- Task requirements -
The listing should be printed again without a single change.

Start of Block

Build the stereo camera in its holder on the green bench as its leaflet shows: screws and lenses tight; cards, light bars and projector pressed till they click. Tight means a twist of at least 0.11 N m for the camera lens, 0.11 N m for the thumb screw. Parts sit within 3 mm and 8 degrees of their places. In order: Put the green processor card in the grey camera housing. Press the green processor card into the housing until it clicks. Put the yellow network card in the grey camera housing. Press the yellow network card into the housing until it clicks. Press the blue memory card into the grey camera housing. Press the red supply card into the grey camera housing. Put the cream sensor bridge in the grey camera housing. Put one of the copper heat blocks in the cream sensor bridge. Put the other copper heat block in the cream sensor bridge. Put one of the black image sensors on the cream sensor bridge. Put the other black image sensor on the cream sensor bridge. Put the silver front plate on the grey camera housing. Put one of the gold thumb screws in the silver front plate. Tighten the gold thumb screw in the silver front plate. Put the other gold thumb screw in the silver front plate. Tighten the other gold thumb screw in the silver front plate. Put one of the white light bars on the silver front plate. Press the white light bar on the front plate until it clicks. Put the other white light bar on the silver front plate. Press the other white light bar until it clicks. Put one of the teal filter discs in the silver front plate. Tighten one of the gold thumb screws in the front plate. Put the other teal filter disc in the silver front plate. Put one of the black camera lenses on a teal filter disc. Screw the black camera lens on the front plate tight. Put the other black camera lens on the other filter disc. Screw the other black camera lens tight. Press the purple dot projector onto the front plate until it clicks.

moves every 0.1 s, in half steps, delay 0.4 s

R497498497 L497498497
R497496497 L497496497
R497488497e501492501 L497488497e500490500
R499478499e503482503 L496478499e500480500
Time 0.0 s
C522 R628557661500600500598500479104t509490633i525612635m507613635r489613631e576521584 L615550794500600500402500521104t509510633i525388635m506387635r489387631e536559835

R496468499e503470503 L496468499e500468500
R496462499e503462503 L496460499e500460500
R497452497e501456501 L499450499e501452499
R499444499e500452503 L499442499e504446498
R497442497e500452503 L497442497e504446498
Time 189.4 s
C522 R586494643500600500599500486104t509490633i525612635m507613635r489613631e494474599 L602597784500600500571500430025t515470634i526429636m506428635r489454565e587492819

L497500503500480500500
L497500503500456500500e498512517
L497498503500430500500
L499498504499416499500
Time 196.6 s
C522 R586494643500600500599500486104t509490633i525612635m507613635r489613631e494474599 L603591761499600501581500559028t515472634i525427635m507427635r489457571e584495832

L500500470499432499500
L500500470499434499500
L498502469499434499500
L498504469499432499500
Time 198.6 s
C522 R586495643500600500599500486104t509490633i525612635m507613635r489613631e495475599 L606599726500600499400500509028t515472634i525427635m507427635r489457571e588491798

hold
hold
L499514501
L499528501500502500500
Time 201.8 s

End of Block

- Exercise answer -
Build the stereo camera in its holder on the green bench as its leaflet shows: screws and lenses tight; cards, light bars and projector pressed till they click. Tight means a twist of at least 0.11 N m for the camera lens, 0.11 N m for the thumb screw. Parts sit within 3 mm and 8 degrees of their places. In order: Put the green processor card in the grey camera housing. Press the green processor card into the housing until it clicks. Put the yellow network card in the grey camera housing. Press the yellow network card into the housing until it clicks. Press the blue memory card into the grey camera housing. Press the red supply card into the grey camera housing. Put the cream sensor bridge in the grey camera housing. Put one of the copper heat blocks in the cream sensor bridge. Put the other copper heat block in the cream sensor bridge. Put one of the black image sensors on the cream sensor bridge. Put the other black image sensor on the cream sensor bridge. Put the silver front plate on the grey camera housing. Put one of the gold thumb screws in the silver front plate. Tighten the gold thumb screw in the silver front plate. Put the other gold thumb screw in the silver front plate. Tighten the other gold thumb screw in the silver front plate. Put one of the white light bars on the silver front plate. Press the white light bar on the front plate until it clicks. Put the other white light bar on the silver front plate. Press the other white light bar until it clicks. Put one of the teal filter discs in the silver front plate. Tighten one of the gold thumb screws in the front plate. Put the other teal filter disc in the silver front plate. Put one of the black camera lenses on a teal filter disc. Screw the black camera lens on the front plate tight. Put the other black camera lens on the other filter disc. Screw the other black camera lens tight. Press the purple dot projector onto the front plate until it clicks.

moves every 0.1 s, in half steps, delay 0.4 s

R497498497 L497498497
R497496497 L497496497
R497488497e501492501 L497488497e500490500
R499478499e503482503 L496478499e500480500
Time 0.0 s
C522 R628557661500600500598500479104t509490633i525612635m507613635r489613631e576521584 L615550794500600500402500521104t509510633i525388635m506387635r489387631e536559835

R496468499e503470503 L496468499e500468500
R496462499e503462503 L496460499e500460500
R497452497e501456501 L499450499e501452499
R499444499e500452503 L499442499e504446498
R497442497e500452503 L497442497e504446498
Time 189.4 s
C522 R586494643500600500599500486104t509490633i525612635m507613635r489613631e494474599 L602597784500600500571500430025t515470634i526429636m506428635r489454565e587492819

L497500503500480500500
L497500503500456500500e498512517
L497498503500430500500
L499498504499416499500
Time 196.6 s
C522 R586494643500600500599500486104t509490633i525612635m507613635r489613631e494474599 L603591761499600501581500559028t515472634i525427635m507427635r489457571e584495832

L500500470499432499500
L500500470499434499500
L498502469499434499500
L498504469499432499500
Time 198.6 s
C522 R586495643500600500599500486104t509490633i525612635m507613635r489613631e495475599 L606599726500600499400500509028t515472634i525427635m507427635r489457571e588491798

hold
hold
L499514501
L499528501500502500500
Time 201.8 s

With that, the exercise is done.